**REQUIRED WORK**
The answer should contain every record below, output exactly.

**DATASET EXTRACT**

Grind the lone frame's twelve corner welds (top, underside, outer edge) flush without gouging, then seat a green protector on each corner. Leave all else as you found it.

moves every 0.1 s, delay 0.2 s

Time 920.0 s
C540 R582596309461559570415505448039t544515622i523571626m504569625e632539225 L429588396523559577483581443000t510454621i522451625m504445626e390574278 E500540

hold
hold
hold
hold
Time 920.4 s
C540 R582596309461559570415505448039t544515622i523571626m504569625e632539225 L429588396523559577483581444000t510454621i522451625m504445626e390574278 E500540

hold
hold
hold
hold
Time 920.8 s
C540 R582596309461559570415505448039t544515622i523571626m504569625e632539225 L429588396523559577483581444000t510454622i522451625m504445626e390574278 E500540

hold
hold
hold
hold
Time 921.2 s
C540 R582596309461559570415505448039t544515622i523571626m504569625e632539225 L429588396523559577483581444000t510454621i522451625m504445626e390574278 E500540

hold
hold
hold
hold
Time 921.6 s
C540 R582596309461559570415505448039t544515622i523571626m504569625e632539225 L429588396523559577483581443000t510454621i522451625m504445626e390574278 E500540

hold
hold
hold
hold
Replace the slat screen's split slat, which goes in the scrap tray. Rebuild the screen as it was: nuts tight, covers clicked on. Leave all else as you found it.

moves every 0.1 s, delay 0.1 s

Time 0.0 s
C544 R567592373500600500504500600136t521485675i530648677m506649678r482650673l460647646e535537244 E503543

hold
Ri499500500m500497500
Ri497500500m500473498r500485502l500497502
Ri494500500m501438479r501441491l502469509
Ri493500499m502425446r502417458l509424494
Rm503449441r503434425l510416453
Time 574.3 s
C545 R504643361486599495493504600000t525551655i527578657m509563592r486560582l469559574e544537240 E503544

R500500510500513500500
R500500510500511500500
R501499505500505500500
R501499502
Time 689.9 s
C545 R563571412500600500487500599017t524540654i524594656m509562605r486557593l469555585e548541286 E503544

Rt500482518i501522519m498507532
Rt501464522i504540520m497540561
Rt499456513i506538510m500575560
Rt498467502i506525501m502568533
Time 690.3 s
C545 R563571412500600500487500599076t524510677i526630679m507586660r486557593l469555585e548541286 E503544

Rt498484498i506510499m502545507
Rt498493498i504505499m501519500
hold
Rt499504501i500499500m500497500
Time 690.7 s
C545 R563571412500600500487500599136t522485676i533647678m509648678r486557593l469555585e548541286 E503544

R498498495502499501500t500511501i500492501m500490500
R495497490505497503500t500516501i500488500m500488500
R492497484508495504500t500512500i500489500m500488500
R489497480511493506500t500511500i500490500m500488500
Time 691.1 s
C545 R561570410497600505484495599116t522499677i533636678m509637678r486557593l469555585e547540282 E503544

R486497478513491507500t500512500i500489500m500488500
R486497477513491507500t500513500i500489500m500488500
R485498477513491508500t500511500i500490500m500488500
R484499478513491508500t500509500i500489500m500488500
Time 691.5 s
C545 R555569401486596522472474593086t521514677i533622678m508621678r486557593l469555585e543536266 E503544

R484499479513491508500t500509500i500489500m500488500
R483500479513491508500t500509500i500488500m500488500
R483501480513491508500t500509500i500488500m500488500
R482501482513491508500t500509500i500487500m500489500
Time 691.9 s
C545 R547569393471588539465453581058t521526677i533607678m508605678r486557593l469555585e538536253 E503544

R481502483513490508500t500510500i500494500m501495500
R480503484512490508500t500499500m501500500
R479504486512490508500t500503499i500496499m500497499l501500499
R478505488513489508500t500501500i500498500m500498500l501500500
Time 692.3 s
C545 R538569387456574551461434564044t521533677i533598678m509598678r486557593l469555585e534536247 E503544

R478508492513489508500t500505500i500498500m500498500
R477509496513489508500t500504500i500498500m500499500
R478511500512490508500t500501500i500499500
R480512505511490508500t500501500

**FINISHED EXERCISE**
Grind the lone frame's twelve corner welds (top, underside, outer edge) flush without gouging, then seat a green protector on each corner. Leave all else as you found it.

moves every 0.1 s, delay 0.2 s

Time 920.0 s
C540 R582596309461559570415505448039t544515622i523571626m504569625e632539225 L429588396523559577483581443000t510454621i522451625m504445626e390574278 E500540

hold
hold
hold
hold
Time 920.4 s
C540 R582596309461559570415505448039t544515622i523571626m504569625e632539225 L429588396523559577483581444000t510454621i522451625m504445626e390574278 E500540

hold
hold
hold
hold
Time 920.8 s
C540 R582596309461559570415505448039t544515622i523571626m504569625e632539225 L429588396523559577483581444000t510454622i522451625m504445626e390574278 E500540

hold
hold
hold
hold
Time 921.2 s
C540 R582596309461559570415505448039t544515622i523571626m504569625e632539225 L429588396523559577483581444000t510454621i522451625m504445626e390574278 E500540

hold
hold
hold
hold
Time 921.6 s
C540 R582596309461559570415505448039t544515622i523571626m504569625e632539225 L429588396523559577483581443000t510454621i522451625m504445626e390574278 E500540

hold
hold
hold
hold
Replace the slat screen's split slat, which goes in the scrap tray. Rebuild the screen as it was: nuts tight, covers clicked on. Leave all else as you found it.

moves every 0.1 s, delay 0.1 s

Time 0.0 s
C544 R567592373500600500504500600136t521485675i530648677m506649678r482650673l460647646e535537244 E503543

hold
Ri499500500m500497500
Ri497500500m500473498r500485502l500497502
Ri494500500m501438479r501441491l502469509
Ri493500499m502425446r502417458l509424494
Rm503449441r503434425l510416453
Time 574.3 s
C545 R504643361486599495493504600000t525551655i527578657m509563592r486560582l469559574e544537240 E503544

R500500510500513500500
R500500510500511500500
R501499505500505500500
R501499502
Time 689.9 s
C545 R563571412500600500487500599017t524540654i524594656m509562605r486557593l469555585e548541286 E503544

Rt500482518i501522519m498507532
Rt501464522i504540520m497540561
Rt499456513i506538510m500575560
Rt498467502i506525501m502568533
Time 690.3 s
C545 R563571412500600500487500599076t524510677i526630679m507586660r486557593l469555585e548541286 E503544

Rt498484498i506510499m502545507
Rt498493498i504505499m501519500
hold
Rt499504501i500499500m500497500
Time 690.7 s
C545 R563571412500600500487500599136t522485676i533647678m509648678r486557593l469555585e548541286 E503544

R498498495502499501500t500511501i500492501m500490500
R495497490505497503500t500516501i500488500m500488500
R492497484508495504500t500512500i500489500m500488500
R489497480511493506500t500511500i500490500m500488500
Time 691.1 s
C545 R561570410497600505484495599116t522499677i533636678m509637678r486557593l469555585e547540282 E503544

R486497478513491507500t500512500i500489500m500488500
R486497477513491507500t500513500i500489500m500488500
R485498477513491508500t500511500i500490500m500488500
R484499478513491508500t500509500i500489500m500488500
Time 691.5 s
C545 R555569401486596522472474593086t521514677i533622678m508621678r486557593l469555585e543536266 E503544

R484499479513491508500t500509500i500489500m500488500
R483500479513491508500t500509500i500488500m500488500
R483501480513491508500t500509500i500488500m500488500
R482501482513491508500t500509500i500487500m500489500
Time 691.9 s
C545 R547569393471588539465453581058t521526677i533607678m508605678r486557593l469555585e538536253 E503544

R481502483513490508500t500510500i500494500m501495500
R480503484512490508500t500499500m501500500
R479504486512490508500t500503499i500496499m500497499l501500499
R478505488513489508500t500501500i500498500m500498500l501500500
Time 692.3 s
C545 R538569387456574551461434564044t521533677i533598678m509598678r486557593l469555585e534536247 E503544

R478508492513489508500t500505500i500498500m500498500
R477509496513489508500t500504500i500498500m500499500
R478511500512490508500t500501500i500499500
R480512505511490508500t500501500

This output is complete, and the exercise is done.